Chapter 4: Training Models Flashcards
What does a “closed form equation” refer too in the context of training machine learning models?
This is an equation that directly computes the parameters of a model that best fits the training data. The parameters that best fit the training data are the model parameters that minimise the cost function over the training set.
What does “gradient descent” refer to in the context of training machine learning models?
Gradient Descent is an iterative optimisation method that gradually tweaks the model parameters to minimise the cost function over the training set, rather than computing them directly.
Simply, how does a linear model, such a linear regression, make a prediction?
By simply computing the weighted sum of the input features, plus a constant called the bias term (intercept).
What is a cost (loss) function?
A loss function is a function that describes how well/poorly a given model fits the data. The aim in training is to minimise this function.
What is are examples of common models and their cost functions?
- Linear Regression: Mean Squared Error Cost function.
- Logistic Regression: Log-loss.
Why may performance/business metrics used to evaluate models differ from their cost function used to train them? Give an example.
Generally, good cost functions are the easiest to optimise, where as performance metrics are as close to a final business object as possible. A good training cost function should be easy to optimise and strongly correlated to the performance metric.
An example of this is logistic regression:
- Trained using log-loss, which is easy to minimise.
- Evaluate using precision and recall, which is related to a business metric.
How does gradient descent work?
- Measures the gradient of the error function, with regard to a parameter vector theta, at a starting point.
- Moves in the direction of the descending gradient.
- Terminates once it has found the point where the gradient is zero.
What does the learning rate refer to in gradient descent?
The learning rate is the size of the steps the algorithm makes per iteration.
How does the a too small learning rate affect performance?

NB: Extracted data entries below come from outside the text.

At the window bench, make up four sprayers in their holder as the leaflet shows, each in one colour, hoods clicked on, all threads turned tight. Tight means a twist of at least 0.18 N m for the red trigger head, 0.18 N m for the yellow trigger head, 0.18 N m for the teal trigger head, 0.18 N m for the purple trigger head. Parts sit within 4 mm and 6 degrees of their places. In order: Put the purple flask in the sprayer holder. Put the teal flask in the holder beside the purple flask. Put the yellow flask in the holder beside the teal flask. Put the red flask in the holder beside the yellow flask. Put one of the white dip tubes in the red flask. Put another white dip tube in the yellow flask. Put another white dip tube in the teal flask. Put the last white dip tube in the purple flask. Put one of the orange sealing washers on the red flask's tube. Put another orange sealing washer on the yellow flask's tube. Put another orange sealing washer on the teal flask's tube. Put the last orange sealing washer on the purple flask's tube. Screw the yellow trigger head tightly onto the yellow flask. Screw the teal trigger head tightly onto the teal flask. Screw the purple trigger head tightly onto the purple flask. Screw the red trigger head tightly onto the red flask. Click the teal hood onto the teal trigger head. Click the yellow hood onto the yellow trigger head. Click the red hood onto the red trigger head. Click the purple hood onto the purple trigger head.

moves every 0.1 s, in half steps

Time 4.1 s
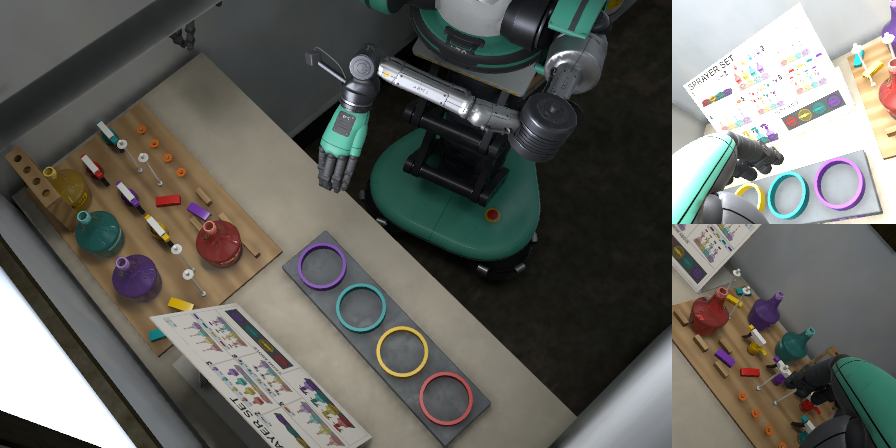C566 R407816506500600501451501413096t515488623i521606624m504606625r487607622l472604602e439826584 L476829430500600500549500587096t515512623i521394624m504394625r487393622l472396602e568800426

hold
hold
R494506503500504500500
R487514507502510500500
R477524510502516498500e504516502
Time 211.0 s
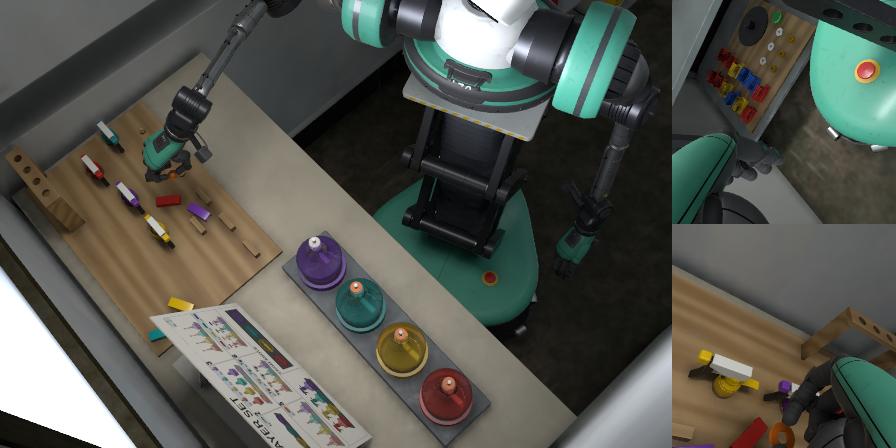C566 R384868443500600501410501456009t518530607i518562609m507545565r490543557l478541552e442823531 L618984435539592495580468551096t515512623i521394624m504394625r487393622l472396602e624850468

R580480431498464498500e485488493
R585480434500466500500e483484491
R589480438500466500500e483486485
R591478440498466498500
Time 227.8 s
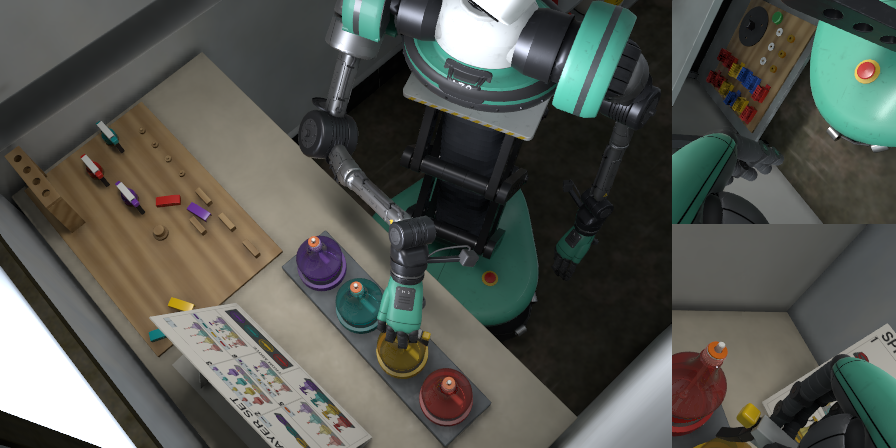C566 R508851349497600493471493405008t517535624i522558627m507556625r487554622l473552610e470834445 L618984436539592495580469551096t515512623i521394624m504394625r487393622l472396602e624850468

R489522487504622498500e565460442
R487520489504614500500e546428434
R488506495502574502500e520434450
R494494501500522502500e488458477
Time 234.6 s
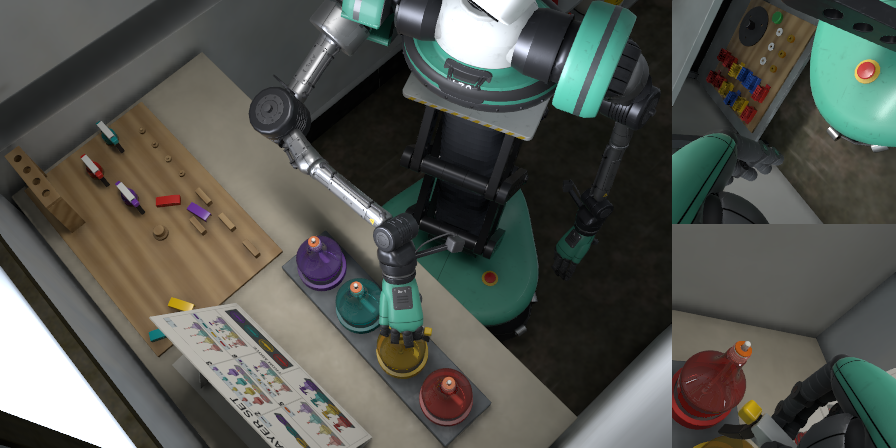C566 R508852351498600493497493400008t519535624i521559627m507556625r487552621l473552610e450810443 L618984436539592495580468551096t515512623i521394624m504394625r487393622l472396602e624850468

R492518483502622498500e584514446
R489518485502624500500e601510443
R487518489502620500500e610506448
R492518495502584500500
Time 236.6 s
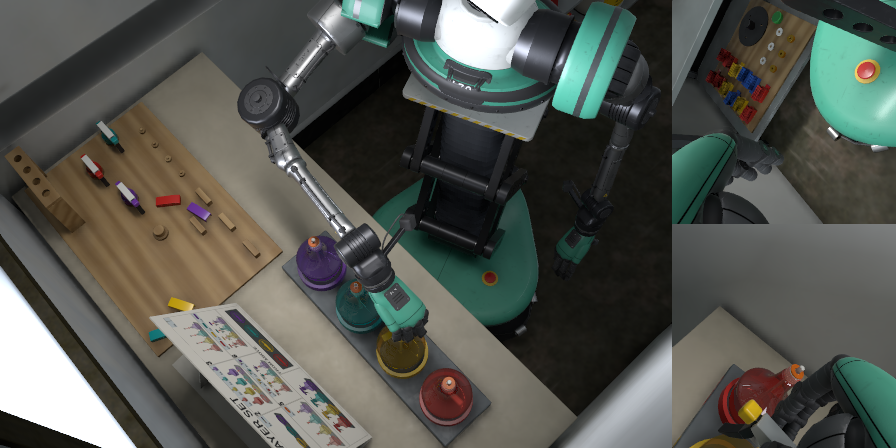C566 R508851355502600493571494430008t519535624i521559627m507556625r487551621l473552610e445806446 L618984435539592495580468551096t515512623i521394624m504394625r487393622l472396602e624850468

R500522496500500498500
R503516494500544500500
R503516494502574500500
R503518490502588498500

- Too small: The algorithm will have to go through many iterations to converge.
How does the a too large learning rate affect performance?
- Too big: The algorithm may jump across the valley and end up on the other side, possibly to a higher loss than before. This can result in the algorithm diverging and failing to find a good solution.

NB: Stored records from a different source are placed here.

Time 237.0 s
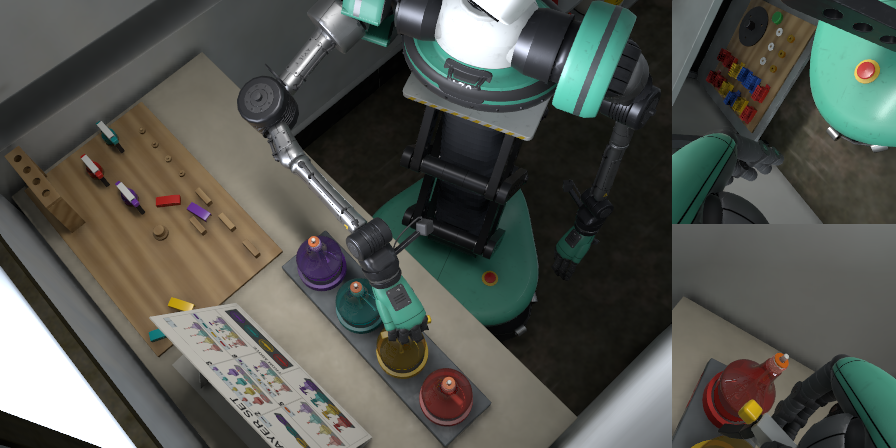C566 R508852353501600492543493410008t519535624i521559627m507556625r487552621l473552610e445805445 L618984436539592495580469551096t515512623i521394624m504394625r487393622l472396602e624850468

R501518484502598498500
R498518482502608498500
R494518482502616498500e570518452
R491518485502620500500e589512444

What can be issues encountered in gradient descent?
- The random initialisation point causes the algorithm to converge to a local minimum, rather than a global minimum.

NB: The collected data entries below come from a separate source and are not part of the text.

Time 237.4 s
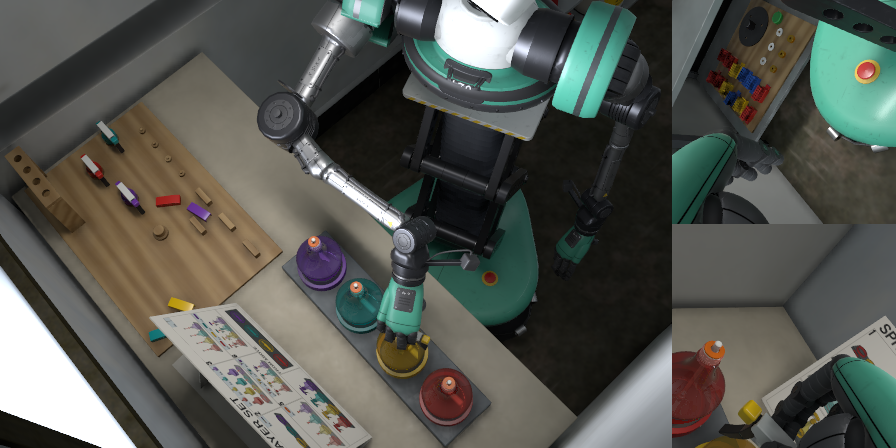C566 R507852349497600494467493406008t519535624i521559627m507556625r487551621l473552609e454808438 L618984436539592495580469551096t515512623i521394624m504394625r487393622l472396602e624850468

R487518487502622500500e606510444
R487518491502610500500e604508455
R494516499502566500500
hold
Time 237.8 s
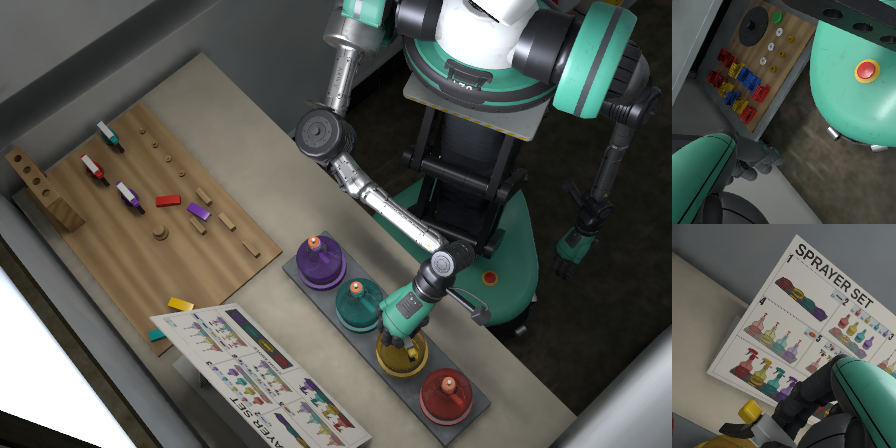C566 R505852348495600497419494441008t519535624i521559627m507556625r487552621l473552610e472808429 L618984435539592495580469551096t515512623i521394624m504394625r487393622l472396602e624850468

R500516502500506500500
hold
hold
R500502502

- The random initialisation point is in a cost-function plateau, causing the algorithm to take a long time to converge to the global minimum, or give up before reaching it.
What is meant by a convex function?
A function where a line that connects two functions on a curve is never below the curve. This implies that there are no local minima, only a global minimum.
In terms of gradient descent, what are the implications of a convex function?
- Gradient Descent is guaranteed to approach arbitrarily closely to the global minimum, given enough time and a correctly sized learning rate.
How does the scale of features affect the cost function?
- Same scale: The cost function has the shape a bowl, gradient descent can go straight towards the centre (the minimum) and converge quickly.
- Different scales: The cost function has the shape of an elongated bowl and the gradient descent algorithm will have to travel in a direction almost orthogonal to the global minimum. This will make it reach convergence very slowly.
When using a polynomial regression, how can you determine which polynomial degree is optimal for the model?
- Use cross validation to compute the generalisation error for different polynomial degrees and compare this for over/under fitting.
- Use a learning curve plot.
What is a learning curve?
Learning curves plot training and validation scores for models trained and evaluated using cross-validation, with increasing training set sizes.
How would you interpret this learning curve plot?
Interpretation: Model underfitting, both curves reach a plateau, which is close and fairly high.
Justification:
Training error:
- The model fits the perfectly when the sample size is small (two points).
- As new instances are added (training sample increases), the training error increases as it cannot fit to these new instances.
- The training error reaches a plateau at which new instances doesn’t increase or decrease performance.
Validation error:
- When the model is trained on few data points, the model does not generalise well on the validation set.
- The model begins to generalise slightly better as training instances increase, resulting in a decreasing validation error.
- However the model is not a good fit for the data and the validation loss reaches a plateau.
How would you interpret this learning curve plot?
Interpretation: Model overfitting, there is a gap between the curves. This means that the model performs significantly better on the training set than the validation set.